This is accomplished by making the rotor, or a portion of the rotor, of an electrically conductive material. A magnet means is provided which can be made to produce a magnetic flux field in which the rotor's electrically conductive material may rotate. An electrically conductive material rotating in a field of magnetic flux will have edge currents induced in the electrically conductive material. The flux density of the magnetic field can be made large enough to cause a braking effect on the rotating electrically conductive material through these eddy currents. The magnet means of the present invention is sized to be capable of causing such a braking effect in the rotating rotor. When the centrifuge is running and no braking effect is desired, the magnetic flux field is removed to a point where no braking effect will be created. This can be accomplished by physically moving the magnet means or, if an electromagnet is used, by removing power from the magnet. When braking is desired, the magnet means is physically moved, or alternatively the power is connected with an electromagnet, where the magnetic flux field will cause the desired braking effect.
FIG. 1 is a sectional elevation view through an air driven centrifuge employing the preferred embodiment of the present invention.
FIG. 2 is an expanded view of the present invention as embodied in the centrifuge of FIG. 1.
FIG. 3 is a sectional elevation view of an alternate embodiment of the present invention.
FIG. 4 is a sectional elevation view of another embodiment of the present invention employing an electromagnet.
Referring to FIG. 1 and FIG. 2, a centrifuge assembly 10 employing a preferred embodiment of the present invention is disclosed. Centrifuge assembly 10 comprises a base 12, supported in an outer housing 13, and a lid 14. With lid 14 in its closed position on base 12 as shown, a rotor chamber 16 is formed having a rotor seat 18 in the bottom thereof. A rotor 20 is designed to fit within rotor chamber 16 as shown. The rotor 20 has a plurality of turbine flutes 22 formed on the under side thereof.

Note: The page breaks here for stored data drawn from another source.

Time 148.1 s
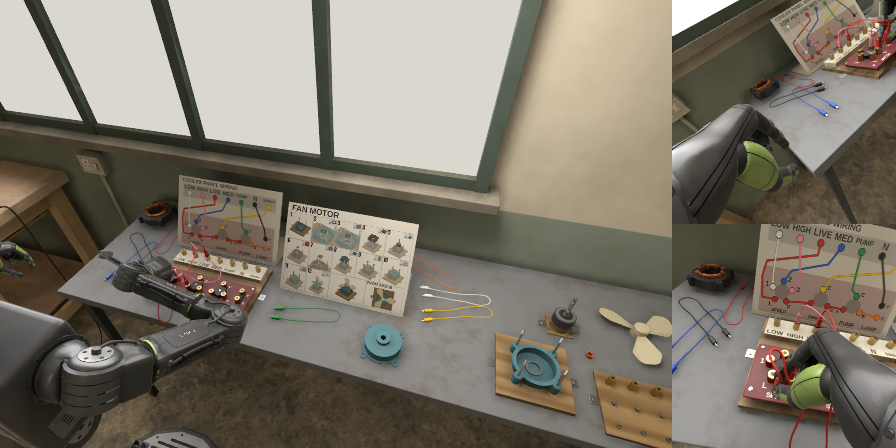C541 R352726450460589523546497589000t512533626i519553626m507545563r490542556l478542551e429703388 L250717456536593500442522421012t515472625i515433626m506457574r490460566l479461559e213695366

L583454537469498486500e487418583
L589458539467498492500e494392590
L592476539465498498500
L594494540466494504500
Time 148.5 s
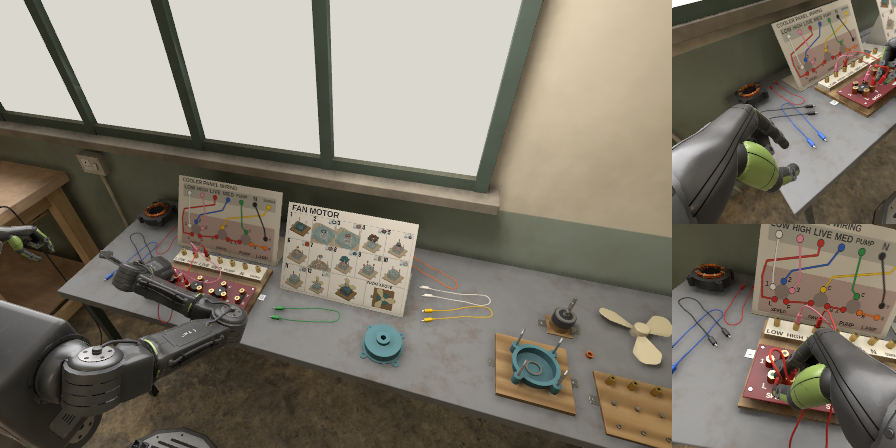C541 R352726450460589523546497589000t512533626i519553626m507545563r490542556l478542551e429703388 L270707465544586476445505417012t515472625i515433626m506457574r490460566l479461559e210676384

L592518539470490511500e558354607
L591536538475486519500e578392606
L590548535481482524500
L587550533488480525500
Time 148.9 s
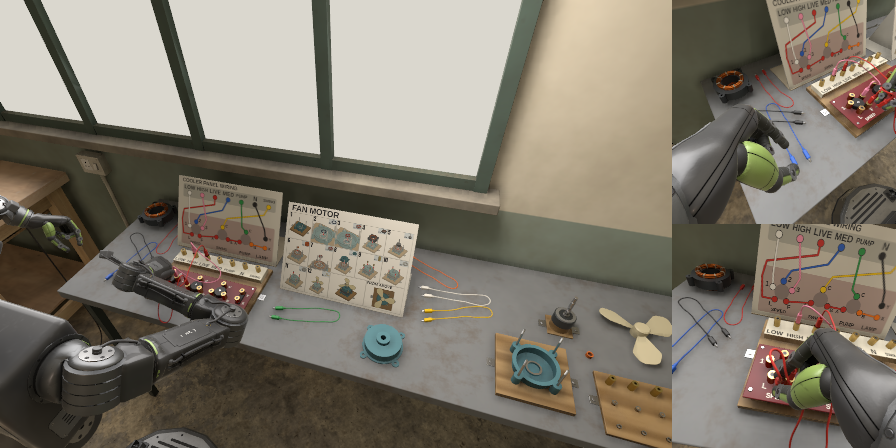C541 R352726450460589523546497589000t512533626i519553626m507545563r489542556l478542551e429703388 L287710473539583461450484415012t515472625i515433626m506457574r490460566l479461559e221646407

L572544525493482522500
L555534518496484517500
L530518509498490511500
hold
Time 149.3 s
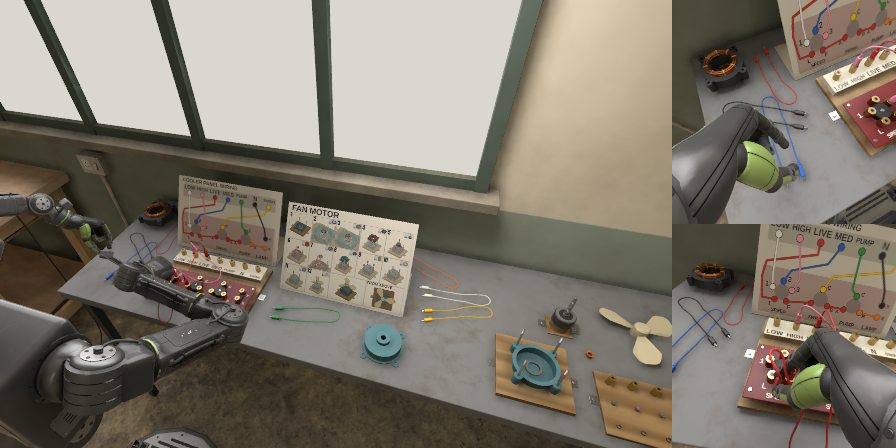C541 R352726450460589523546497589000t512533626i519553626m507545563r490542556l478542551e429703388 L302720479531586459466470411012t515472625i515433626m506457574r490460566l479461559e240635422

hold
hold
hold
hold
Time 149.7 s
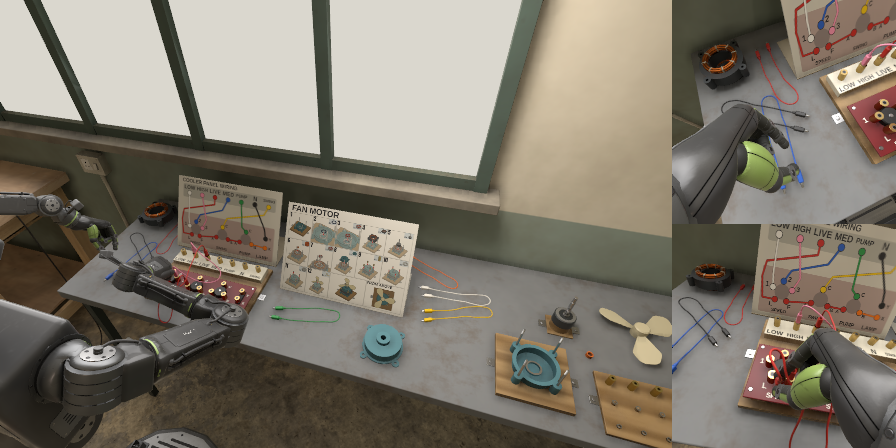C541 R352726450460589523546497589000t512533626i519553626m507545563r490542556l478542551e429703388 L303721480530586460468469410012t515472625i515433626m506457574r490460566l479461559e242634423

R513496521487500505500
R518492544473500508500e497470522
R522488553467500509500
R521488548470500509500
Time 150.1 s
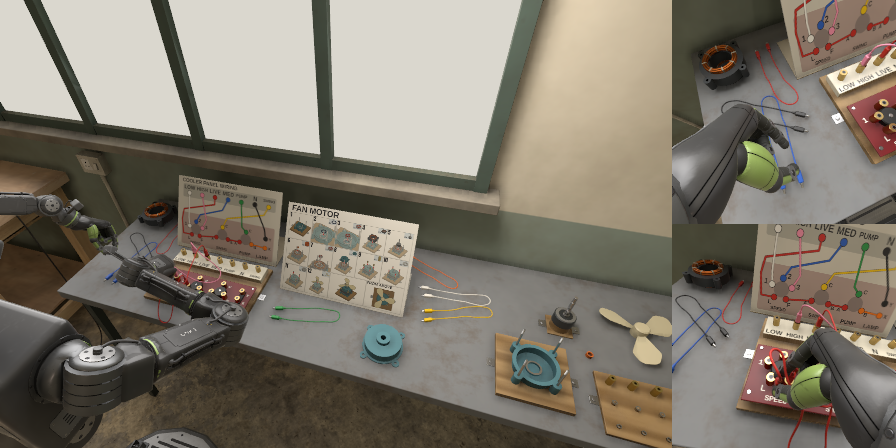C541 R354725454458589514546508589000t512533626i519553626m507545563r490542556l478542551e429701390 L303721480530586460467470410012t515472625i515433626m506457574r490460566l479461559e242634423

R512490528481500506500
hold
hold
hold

The rotor seat 18 includes driving air jet means 24 for impinging pressurized driving air streams 26 against the turbine flutes 22 of the rotor 20 for supporting and spinning the rotor 20 on an air cushion above the rotor seat 18. Support air jet means 28 are also provided in the rotor seat 18. They direct a supporting air stream 30 under pressure against the under side of the rotor 20 for supporting the rotor 20. A support pad or stator 32 is provided in rotor seat 18 for supporting rotor 20 when it is at rest.
The braking apparatus is, in its preferred embodiment as set forth in FIGS. 1 and 2, located in the lid 14. Lid 14 contains a magnet chamber 34 covered by removable cap 36. A nonmagnetic carrier 38 is disposed within the magnet chamber 34. Nonmagnetic carrier 38 is movable vertically within magnet chamber 34, being guided by the inner walls of chamber 34 and guide post 39. Additionally, it is biased adjacent the bottom of magnetic chamber 34 by spring means 40, and has a magnet or a plurality of magnets 42 attached thereto. An energizing air passage 44 communicates with the under side of nonmagnetic carrier 38, as shown, and is attached to a supply of pressurized air through valve means 46. Removable cap 36 contains an air escape passage 48 fitted with O-ring seals 50 as shown.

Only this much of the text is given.